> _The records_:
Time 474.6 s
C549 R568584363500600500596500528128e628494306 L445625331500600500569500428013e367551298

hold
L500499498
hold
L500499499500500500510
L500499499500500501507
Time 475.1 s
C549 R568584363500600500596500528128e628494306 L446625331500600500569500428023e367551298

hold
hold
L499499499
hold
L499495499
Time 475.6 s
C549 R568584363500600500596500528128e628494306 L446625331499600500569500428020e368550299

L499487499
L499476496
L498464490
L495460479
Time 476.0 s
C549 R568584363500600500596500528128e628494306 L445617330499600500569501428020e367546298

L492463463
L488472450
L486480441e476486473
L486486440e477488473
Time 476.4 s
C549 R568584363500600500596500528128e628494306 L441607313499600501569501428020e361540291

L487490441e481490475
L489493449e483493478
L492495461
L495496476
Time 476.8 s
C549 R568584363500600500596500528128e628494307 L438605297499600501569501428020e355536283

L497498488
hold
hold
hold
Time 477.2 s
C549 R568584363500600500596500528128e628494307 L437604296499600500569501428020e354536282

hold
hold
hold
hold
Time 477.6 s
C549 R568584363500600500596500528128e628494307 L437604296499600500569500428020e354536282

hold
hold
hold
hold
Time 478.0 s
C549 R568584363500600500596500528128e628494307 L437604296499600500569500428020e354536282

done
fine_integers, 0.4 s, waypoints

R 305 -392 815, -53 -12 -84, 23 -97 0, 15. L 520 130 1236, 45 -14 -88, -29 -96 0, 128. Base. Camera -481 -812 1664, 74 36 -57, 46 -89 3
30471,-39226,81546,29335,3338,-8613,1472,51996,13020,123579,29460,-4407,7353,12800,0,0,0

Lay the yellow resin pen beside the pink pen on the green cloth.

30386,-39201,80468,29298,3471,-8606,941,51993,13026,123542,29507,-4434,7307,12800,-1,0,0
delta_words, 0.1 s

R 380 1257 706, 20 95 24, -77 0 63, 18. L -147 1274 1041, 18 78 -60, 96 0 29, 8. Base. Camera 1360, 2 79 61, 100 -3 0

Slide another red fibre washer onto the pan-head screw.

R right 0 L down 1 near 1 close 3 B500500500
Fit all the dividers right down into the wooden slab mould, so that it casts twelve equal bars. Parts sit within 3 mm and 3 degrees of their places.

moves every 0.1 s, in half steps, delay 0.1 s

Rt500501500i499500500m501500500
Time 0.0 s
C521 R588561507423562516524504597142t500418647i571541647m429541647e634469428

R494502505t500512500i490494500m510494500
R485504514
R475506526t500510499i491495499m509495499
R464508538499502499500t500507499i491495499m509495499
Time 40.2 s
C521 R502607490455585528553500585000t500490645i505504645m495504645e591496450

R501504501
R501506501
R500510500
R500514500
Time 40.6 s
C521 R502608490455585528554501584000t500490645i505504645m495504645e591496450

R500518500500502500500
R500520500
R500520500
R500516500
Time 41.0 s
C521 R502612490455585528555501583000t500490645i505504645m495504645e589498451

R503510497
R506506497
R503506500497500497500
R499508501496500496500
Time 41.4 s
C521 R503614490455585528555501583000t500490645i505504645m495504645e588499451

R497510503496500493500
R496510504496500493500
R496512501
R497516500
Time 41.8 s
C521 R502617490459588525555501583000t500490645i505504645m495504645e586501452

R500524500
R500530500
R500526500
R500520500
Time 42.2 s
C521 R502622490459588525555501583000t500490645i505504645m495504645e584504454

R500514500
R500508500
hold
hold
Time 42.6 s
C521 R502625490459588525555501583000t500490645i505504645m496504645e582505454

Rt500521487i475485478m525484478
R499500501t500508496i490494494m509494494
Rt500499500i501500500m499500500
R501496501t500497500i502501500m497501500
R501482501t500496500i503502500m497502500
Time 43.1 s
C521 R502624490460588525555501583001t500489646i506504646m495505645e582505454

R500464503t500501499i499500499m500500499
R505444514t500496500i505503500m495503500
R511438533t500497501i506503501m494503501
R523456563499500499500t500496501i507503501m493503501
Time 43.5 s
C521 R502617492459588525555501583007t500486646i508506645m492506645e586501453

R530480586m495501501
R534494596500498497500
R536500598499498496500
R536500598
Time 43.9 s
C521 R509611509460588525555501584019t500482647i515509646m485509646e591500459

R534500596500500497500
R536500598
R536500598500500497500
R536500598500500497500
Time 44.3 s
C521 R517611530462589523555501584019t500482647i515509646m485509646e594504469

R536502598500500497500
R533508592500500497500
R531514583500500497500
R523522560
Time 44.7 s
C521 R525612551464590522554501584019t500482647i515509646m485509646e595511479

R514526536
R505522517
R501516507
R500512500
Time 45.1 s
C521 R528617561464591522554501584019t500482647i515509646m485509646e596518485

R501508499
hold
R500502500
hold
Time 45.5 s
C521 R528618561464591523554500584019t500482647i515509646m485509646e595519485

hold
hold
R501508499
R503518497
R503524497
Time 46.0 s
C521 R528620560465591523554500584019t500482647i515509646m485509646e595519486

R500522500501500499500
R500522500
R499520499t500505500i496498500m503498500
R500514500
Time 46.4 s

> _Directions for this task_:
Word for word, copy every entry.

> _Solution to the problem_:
Time 474.6 s
C549 R568584363500600500596500528128e628494306 L445625331500600500569500428013e367551298

hold
L500499498
hold
L500499499500500500510
L500499499500500501507
Time 475.1 s
C549 R568584363500600500596500528128e628494306 L446625331500600500569500428023e367551298

hold
hold
L499499499
hold
L499495499
Time 475.6 s
C549 R568584363500600500596500528128e628494306 L446625331499600500569500428020e368550299

L499487499
L499476496
L498464490
L495460479
Time 476.0 s
C549 R568584363500600500596500528128e628494306 L445617330499600500569501428020e367546298

L492463463
L488472450
L486480441e476486473
L486486440e477488473
Time 476.4 s
C549 R568584363500600500596500528128e628494306 L441607313499600501569501428020e361540291

L487490441e481490475
L489493449e483493478
L492495461
L495496476
Time 476.8 s
C549 R568584363500600500596500528128e628494307 L438605297499600501569501428020e355536283

L497498488
hold
hold
hold
Time 477.2 s
C549 R568584363500600500596500528128e628494307 L437604296499600500569501428020e354536282

hold
hold
hold
hold
Time 477.6 s
C549 R568584363500600500596500528128e628494307 L437604296499600500569500428020e354536282

hold
hold
hold
hold
Time 478.0 s
C549 R568584363500600500596500528128e628494307 L437604296499600500569500428020e354536282

done
fine_integers, 0.4 s, waypoints

R 305 -392 815, -53 -12 -84, 23 -97 0, 15. L 520 130 1236, 45 -14 -88, -29 -96 0, 128. Base. Camera -481 -812 1664, 74 36 -57, 46 -89 3
30471,-39226,81546,29335,3338,-8613,1472,51996,13020,123579,29460,-4407,7353,12800,0,0,0

Lay the yellow resin pen beside the pink pen on the green cloth.

30386,-39201,80468,29298,3471,-8606,941,51993,13026,123542,29507,-4434,7307,12800,-1,0,0
delta_words, 0.1 s

R 380 1257 706, 20 95 24, -77 0 63, 18. L -147 1274 1041, 18 78 -60, 96 0 29, 8. Base. Camera 1360, 2 79 61, 100 -3 0

Slide another red fibre washer onto the pan-head screw.

R right 0 L down 1 near 1 close 3 B500500500
Fit all the dividers right down into the wooden slab mould, so that it casts twelve equal bars. Parts sit within 3 mm and 3 degrees of their places.

moves every 0.1 s, in half steps, delay 0.1 s

Rt500501500i499500500m501500500
Time 0.0 s
C521 R588561507423562516524504597142t500418647i571541647m429541647e634469428

R494502505t500512500i490494500m510494500
R485504514
R475506526t500510499i491495499m509495499
R464508538499502499500t500507499i491495499m509495499
Time 40.2 s
C521 R502607490455585528553500585000t500490645i505504645m495504645e591496450

R501504501
R501506501
R500510500
R500514500
Time 40.6 s
C521 R502608490455585528554501584000t500490645i505504645m495504645e591496450

R500518500500502500500
R500520500
R500520500
R500516500
Time 41.0 s
C521 R502612490455585528555501583000t500490645i505504645m495504645e589498451

R503510497
R506506497
R503506500497500497500
R499508501496500496500
Time 41.4 s
C521 R503614490455585528555501583000t500490645i505504645m495504645e588499451

R497510503496500493500
R496510504496500493500
R496512501
R497516500
Time 41.8 s
C521 R502617490459588525555501583000t500490645i505504645m495504645e586501452

R500524500
R500530500
R500526500
R500520500
Time 42.2 s
C521 R502622490459588525555501583000t500490645i505504645m495504645e584504454

R500514500
R500508500
hold
hold
Time 42.6 s
C521 R502625490459588525555501583000t500490645i505504645m496504645e582505454

Rt500521487i475485478m525484478
R499500501t500508496i490494494m509494494
Rt500499500i501500500m499500500
R501496501t500497500i502501500m497501500
R501482501t500496500i503502500m497502500
Time 43.1 s
C521 R502624490460588525555501583001t500489646i506504646m495505645e582505454

R500464503t500501499i499500499m500500499
R505444514t500496500i505503500m495503500
R511438533t500497501i506503501m494503501
R523456563499500499500t500496501i507503501m493503501
Time 43.5 s
C521 R502617492459588525555501583007t500486646i508506645m492506645e586501453

R530480586m495501501
R534494596500498497500
R536500598499498496500
R536500598
Time 43.9 s
C521 R509611509460588525555501584019t500482647i515509646m485509646e591500459

R534500596500500497500
R536500598
R536500598500500497500
R536500598500500497500
Time 44.3 s
C521 R517611530462589523555501584019t500482647i515509646m485509646e594504469

R536502598500500497500
R533508592500500497500
R531514583500500497500
R523522560
Time 44.7 s
C521 R525612551464590522554501584019t500482647i515509646m485509646e595511479

R514526536
R505522517
R501516507
R500512500
Time 45.1 s
C521 R528617561464591522554501584019t500482647i515509646m485509646e596518485

R501508499
hold
R500502500
hold
Time 45.5 s
C521 R528618561464591523554500584019t500482647i515509646m485509646e595519485

hold
hold
R501508499
R503518497
R503524497
Time 46.0 s
C521 R528620560465591523554500584019t500482647i515509646m485509646e595519486

R500522500501500499500
R500522500
R499520499t500505500i496498500m503498500
R500514500
Time 46.4 s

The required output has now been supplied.